The stream was just ahead, beside towering fig trees. Lilith was still unsure of what to do now, but she knew she had to think fast.
She thought back to notes she had perused this past week that were scattered around the house. Most seemed like gibberish, but she still remembered them. And she knew what she had to do.
In her mind, she tied a knot of invisible string around her wrist. She tied the other end to Igrat’s wrist, whose spirit she could just make out within her mind’s eye. Now she was caught.
Though they were still connected, Lilith pushed Igrat out. Her spirit flowed from Lilith’s body, but could not leave. It hovered above the ground, pulling on the invisible string.

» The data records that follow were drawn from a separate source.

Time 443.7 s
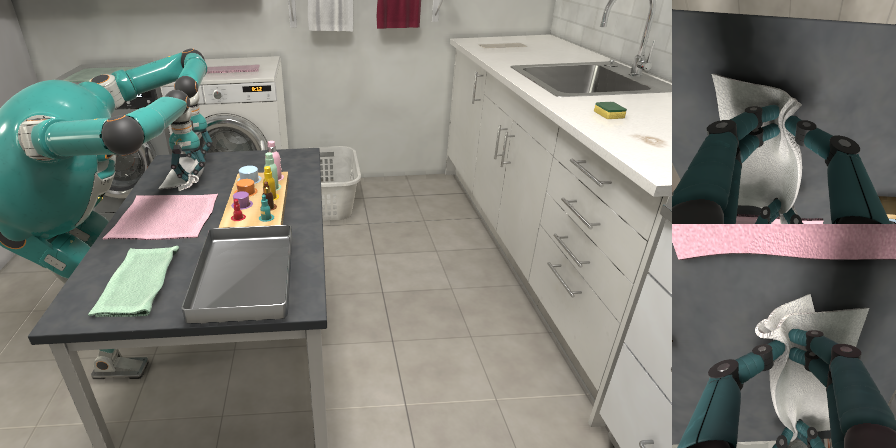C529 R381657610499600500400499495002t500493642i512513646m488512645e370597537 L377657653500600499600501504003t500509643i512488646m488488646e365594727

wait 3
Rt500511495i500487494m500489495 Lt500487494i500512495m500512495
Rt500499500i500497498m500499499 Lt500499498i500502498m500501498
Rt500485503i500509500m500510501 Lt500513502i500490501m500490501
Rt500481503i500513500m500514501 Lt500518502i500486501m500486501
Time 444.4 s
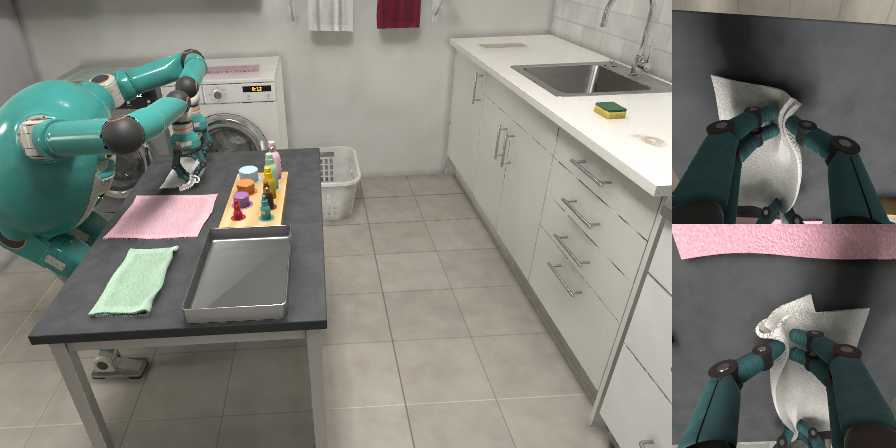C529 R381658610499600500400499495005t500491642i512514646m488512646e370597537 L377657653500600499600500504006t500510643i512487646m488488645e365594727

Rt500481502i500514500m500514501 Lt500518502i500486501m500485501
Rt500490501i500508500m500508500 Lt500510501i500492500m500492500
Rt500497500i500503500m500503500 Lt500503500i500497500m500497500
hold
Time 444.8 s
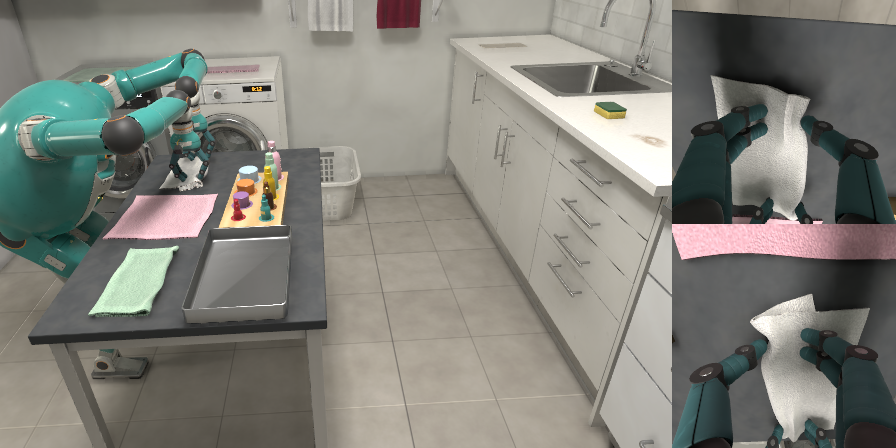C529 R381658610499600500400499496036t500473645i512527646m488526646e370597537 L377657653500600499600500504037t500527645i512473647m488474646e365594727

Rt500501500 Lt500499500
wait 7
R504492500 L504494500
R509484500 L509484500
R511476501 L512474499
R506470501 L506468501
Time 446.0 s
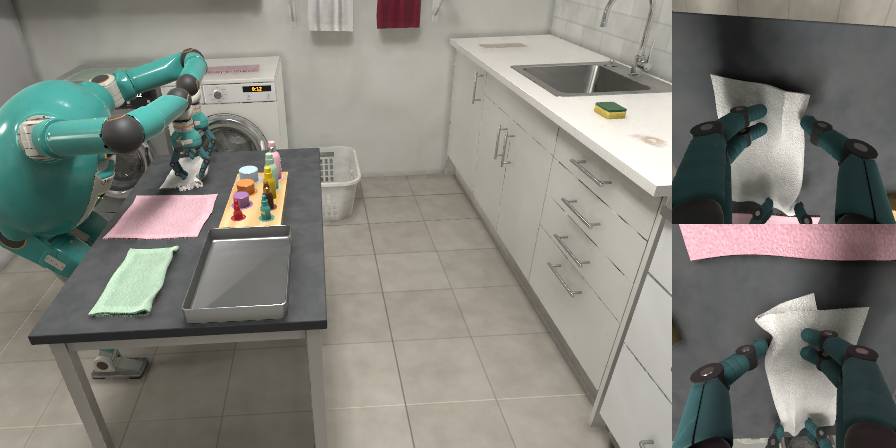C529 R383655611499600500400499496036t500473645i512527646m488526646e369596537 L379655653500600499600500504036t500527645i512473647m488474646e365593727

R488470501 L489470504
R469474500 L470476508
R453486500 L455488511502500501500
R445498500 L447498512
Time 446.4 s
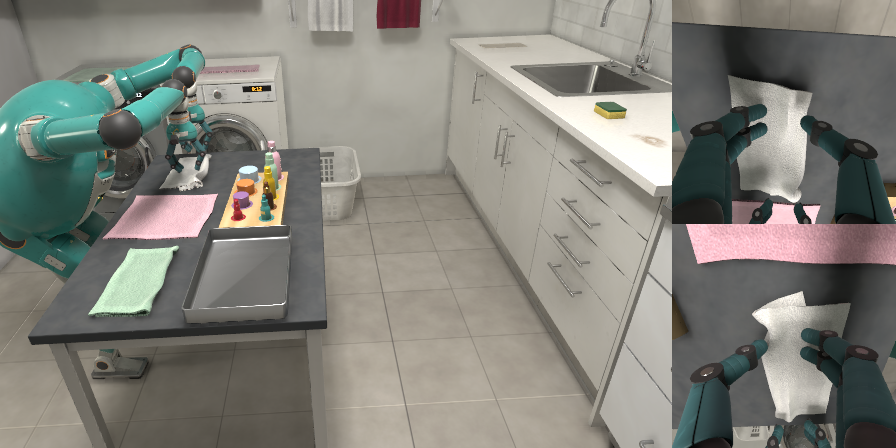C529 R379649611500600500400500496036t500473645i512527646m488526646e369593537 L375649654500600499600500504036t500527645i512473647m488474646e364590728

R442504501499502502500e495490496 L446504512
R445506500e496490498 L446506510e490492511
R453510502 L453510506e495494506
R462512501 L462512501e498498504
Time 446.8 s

Now Lilith oversaw her body again, and it was her turn to smile. She was not one to enjoy punishment under the usual circumstances, but today was not usual. Most deserved peace and serenity, but not her aunt. She may have been good in life, and meant well, but in death she was a murderer of innocents, and that cannot go unpunished.
“Let me go!” cried Igrat.
“I cannot,” replied Lilith.
With that, Lilith raised her arms, the wand still in one hand, and mumbled a phrase she suddenly knew thanks to the possession. The water rose from the stream like a sheet, but it did not yet move. Until Lilith moved the wand forward to cover Igrat in it.
The water poured over the spirit like a blanket. It didn’t fall like water normally would. It stayed wrapped around her as Igrat screamed.

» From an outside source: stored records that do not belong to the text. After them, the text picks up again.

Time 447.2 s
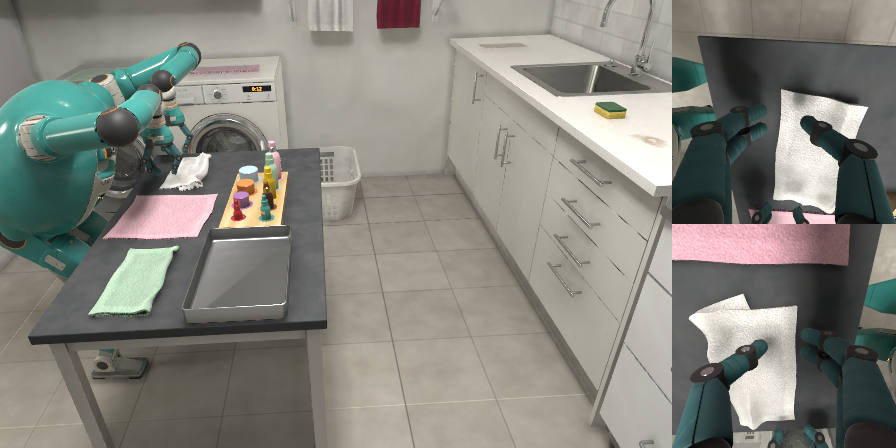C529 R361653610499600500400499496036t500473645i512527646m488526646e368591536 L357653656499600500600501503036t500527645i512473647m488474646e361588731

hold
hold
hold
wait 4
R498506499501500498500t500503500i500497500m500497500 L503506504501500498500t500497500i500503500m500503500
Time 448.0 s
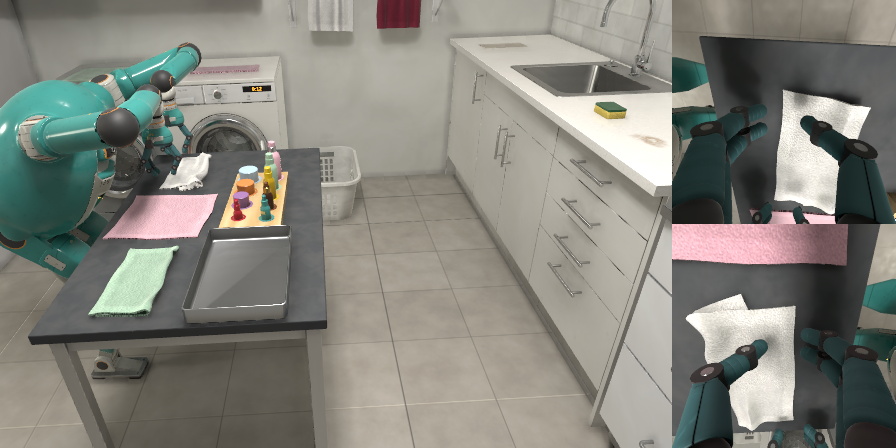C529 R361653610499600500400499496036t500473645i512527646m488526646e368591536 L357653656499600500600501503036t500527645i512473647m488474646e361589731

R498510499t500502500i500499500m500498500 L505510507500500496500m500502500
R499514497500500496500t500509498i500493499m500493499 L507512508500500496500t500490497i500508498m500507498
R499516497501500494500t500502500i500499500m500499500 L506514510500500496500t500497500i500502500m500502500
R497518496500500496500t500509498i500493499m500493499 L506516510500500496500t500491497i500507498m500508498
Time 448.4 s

After a few moments, Lilith allowed the water to return to the stream. She was not yet finished.
She waved the wand again, going up and down the surrounding trees. Their trunks were mutilated into sticks and the leaves flew off to the spirit. They stabbed the spirit over and over and over again. Lilith found herself grinning wider than she expected at this attack, at watching the spirit flail and screech.
She called off the trees and walked closer to her. “Please, let me go,” cried Igrat. Lilith was shocked how pained she sounded.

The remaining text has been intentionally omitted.